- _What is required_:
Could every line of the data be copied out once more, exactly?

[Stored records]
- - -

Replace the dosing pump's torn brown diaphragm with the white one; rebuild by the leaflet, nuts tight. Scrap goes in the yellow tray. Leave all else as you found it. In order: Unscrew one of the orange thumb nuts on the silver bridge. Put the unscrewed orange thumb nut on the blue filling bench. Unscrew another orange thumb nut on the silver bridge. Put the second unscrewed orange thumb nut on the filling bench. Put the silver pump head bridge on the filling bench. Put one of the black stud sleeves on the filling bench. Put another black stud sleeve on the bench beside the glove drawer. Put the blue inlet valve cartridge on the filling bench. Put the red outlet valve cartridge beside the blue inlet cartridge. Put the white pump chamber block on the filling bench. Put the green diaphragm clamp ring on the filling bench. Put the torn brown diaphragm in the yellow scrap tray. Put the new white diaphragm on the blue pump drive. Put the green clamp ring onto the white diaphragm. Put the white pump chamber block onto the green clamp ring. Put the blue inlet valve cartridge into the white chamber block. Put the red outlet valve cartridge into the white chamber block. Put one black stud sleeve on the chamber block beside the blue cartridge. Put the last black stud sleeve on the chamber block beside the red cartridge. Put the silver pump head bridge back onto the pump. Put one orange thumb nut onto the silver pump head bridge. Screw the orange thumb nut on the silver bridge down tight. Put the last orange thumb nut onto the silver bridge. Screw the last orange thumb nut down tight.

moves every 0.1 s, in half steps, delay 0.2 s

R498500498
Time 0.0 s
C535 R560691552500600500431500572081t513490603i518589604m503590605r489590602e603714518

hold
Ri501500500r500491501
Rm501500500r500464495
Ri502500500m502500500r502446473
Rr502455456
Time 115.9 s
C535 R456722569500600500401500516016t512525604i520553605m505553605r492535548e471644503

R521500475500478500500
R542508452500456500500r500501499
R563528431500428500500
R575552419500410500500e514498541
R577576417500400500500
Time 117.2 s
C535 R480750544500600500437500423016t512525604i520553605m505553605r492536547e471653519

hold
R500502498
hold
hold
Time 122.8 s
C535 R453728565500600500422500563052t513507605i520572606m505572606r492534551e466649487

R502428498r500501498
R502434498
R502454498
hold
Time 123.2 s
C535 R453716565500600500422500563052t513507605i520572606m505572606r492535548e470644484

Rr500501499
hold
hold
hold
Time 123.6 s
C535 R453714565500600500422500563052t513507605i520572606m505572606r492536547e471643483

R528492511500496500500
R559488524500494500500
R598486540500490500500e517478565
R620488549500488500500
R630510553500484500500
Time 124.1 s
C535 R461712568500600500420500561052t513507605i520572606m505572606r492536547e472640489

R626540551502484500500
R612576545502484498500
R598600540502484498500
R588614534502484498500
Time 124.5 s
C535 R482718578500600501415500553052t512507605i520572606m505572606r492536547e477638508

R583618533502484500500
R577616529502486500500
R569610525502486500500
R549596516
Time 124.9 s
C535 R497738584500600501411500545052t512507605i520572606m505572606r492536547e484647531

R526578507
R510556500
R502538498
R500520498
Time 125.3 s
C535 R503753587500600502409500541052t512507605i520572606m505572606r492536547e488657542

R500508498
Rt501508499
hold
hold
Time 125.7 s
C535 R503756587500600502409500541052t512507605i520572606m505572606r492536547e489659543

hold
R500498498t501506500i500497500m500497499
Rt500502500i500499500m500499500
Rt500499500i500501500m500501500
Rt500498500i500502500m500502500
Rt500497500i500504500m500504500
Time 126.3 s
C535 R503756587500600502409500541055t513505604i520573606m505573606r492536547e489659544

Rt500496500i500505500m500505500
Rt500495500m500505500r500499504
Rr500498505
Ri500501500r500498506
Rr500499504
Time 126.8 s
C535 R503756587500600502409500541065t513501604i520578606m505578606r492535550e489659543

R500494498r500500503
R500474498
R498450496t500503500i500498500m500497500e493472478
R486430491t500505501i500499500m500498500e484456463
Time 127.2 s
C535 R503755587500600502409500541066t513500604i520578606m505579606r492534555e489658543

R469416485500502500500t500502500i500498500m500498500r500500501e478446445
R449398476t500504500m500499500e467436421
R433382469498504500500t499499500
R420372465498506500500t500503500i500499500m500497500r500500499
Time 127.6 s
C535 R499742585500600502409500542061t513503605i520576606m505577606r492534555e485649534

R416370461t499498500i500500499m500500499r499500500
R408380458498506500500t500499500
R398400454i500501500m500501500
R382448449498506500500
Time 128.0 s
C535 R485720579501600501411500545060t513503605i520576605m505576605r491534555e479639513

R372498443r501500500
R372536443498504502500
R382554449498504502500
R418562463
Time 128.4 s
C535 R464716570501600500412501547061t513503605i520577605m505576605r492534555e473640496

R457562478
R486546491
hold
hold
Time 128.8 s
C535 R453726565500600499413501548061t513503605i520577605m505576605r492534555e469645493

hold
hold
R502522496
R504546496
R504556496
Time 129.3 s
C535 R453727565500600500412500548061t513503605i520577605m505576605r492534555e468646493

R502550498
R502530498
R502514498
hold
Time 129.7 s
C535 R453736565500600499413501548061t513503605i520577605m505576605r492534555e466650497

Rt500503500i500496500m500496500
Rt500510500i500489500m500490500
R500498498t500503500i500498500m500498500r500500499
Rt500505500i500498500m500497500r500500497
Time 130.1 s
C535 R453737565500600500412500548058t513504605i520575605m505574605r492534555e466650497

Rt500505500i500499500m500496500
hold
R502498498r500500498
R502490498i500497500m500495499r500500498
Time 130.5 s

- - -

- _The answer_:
Replace the dosing pump's torn brown diaphragm with the white one; rebuild by the leaflet, nuts tight. Scrap goes in the yellow tray. Leave all else as you found it. In order: Unscrew one of the orange thumb nuts on the silver bridge. Put the unscrewed orange thumb nut on the blue filling bench. Unscrew another orange thumb nut on the silver bridge. Put the second unscrewed orange thumb nut on the filling bench. Put the silver pump head bridge on the filling bench. Put one of the black stud sleeves on the filling bench. Put another black stud sleeve on the bench beside the glove drawer. Put the blue inlet valve cartridge on the filling bench. Put the red outlet valve cartridge beside the blue inlet cartridge. Put the white pump chamber block on the filling bench. Put the green diaphragm clamp ring on the filling bench. Put the torn brown diaphragm in the yellow scrap tray. Put the new white diaphragm on the blue pump drive. Put the green clamp ring onto the white diaphragm. Put the white pump chamber block onto the green clamp ring. Put the blue inlet valve cartridge into the white chamber block. Put the red outlet valve cartridge into the white chamber block. Put one black stud sleeve on the chamber block beside the blue cartridge. Put the last black stud sleeve on the chamber block beside the red cartridge. Put the silver pump head bridge back onto the pump. Put one orange thumb nut onto the silver pump head bridge. Screw the orange thumb nut on the silver bridge down tight. Put the last orange thumb nut onto the silver bridge. Screw the last orange thumb nut down tight.

moves every 0.1 s, in half steps, delay 0.2 s

R498500498
Time 0.0 s
C535 R560691552500600500431500572081t513490603i518589604m503590605r489590602e603714518

hold
Ri501500500r500491501
Rm501500500r500464495
Ri502500500m502500500r502446473
Rr502455456
Time 115.9 s
C535 R456722569500600500401500516016t512525604i520553605m505553605r492535548e471644503

R521500475500478500500
R542508452500456500500r500501499
R563528431500428500500
R575552419500410500500e514498541
R577576417500400500500
Time 117.2 s
C535 R480750544500600500437500423016t512525604i520553605m505553605r492536547e471653519

hold
R500502498
hold
hold
Time 122.8 s
C535 R453728565500600500422500563052t513507605i520572606m505572606r492534551e466649487

R502428498r500501498
R502434498
R502454498
hold
Time 123.2 s
C535 R453716565500600500422500563052t513507605i520572606m505572606r492535548e470644484

Rr500501499
hold
hold
hold
Time 123.6 s
C535 R453714565500600500422500563052t513507605i520572606m505572606r492536547e471643483

R528492511500496500500
R559488524500494500500
R598486540500490500500e517478565
R620488549500488500500
R630510553500484500500
Time 124.1 s
C535 R461712568500600500420500561052t513507605i520572606m505572606r492536547e472640489

R626540551502484500500
R612576545502484498500
R598600540502484498500
R588614534502484498500
Time 124.5 s
C535 R482718578500600501415500553052t512507605i520572606m505572606r492536547e477638508

R583618533502484500500
R577616529502486500500
R569610525502486500500
R549596516
Time 124.9 s
C535 R497738584500600501411500545052t512507605i520572606m505572606r492536547e484647531

R526578507
R510556500
R502538498
R500520498
Time 125.3 s
C535 R503753587500600502409500541052t512507605i520572606m505572606r492536547e488657542

R500508498
Rt501508499
hold
hold
Time 125.7 s
C535 R503756587500600502409500541052t512507605i520572606m505572606r492536547e489659543

hold
R500498498t501506500i500497500m500497499
Rt500502500i500499500m500499500
Rt500499500i500501500m500501500
Rt500498500i500502500m500502500
Rt500497500i500504500m500504500
Time 126.3 s
C535 R503756587500600502409500541055t513505604i520573606m505573606r492536547e489659544

Rt500496500i500505500m500505500
Rt500495500m500505500r500499504
Rr500498505
Ri500501500r500498506
Rr500499504
Time 126.8 s
C535 R503756587500600502409500541065t513501604i520578606m505578606r492535550e489659543

R500494498r500500503
R500474498
R498450496t500503500i500498500m500497500e493472478
R486430491t500505501i500499500m500498500e484456463
Time 127.2 s
C535 R503755587500600502409500541066t513500604i520578606m505579606r492534555e489658543

R469416485500502500500t500502500i500498500m500498500r500500501e478446445
R449398476t500504500m500499500e467436421
R433382469498504500500t499499500
R420372465498506500500t500503500i500499500m500497500r500500499
Time 127.6 s
C535 R499742585500600502409500542061t513503605i520576606m505577606r492534555e485649534

R416370461t499498500i500500499m500500499r499500500
R408380458498506500500t500499500
R398400454i500501500m500501500
R382448449498506500500
Time 128.0 s
C535 R485720579501600501411500545060t513503605i520576605m505576605r491534555e479639513

R372498443r501500500
R372536443498504502500
R382554449498504502500
R418562463
Time 128.4 s
C535 R464716570501600500412501547061t513503605i520577605m505576605r492534555e473640496

R457562478
R486546491
hold
hold
Time 128.8 s
C535 R453726565500600499413501548061t513503605i520577605m505576605r492534555e469645493

hold
hold
R502522496
R504546496
R504556496
Time 129.3 s
C535 R453727565500600500412500548061t513503605i520577605m505576605r492534555e468646493

R502550498
R502530498
R502514498
hold
Time 129.7 s
C535 R453736565500600499413501548061t513503605i520577605m505576605r492534555e466650497

Rt500503500i500496500m500496500
Rt500510500i500489500m500490500
R500498498t500503500i500498500m500498500r500500499
Rt500505500i500498500m500497500r500500497
Time 130.1 s
C535 R453737565500600500412500548058t513504605i520575605m505574605r492534555e466650497

Rt500505500i500499500m500496500
hold
R502498498r500500498
R502490498i500497500m500495499r500500498
Time 130.5 s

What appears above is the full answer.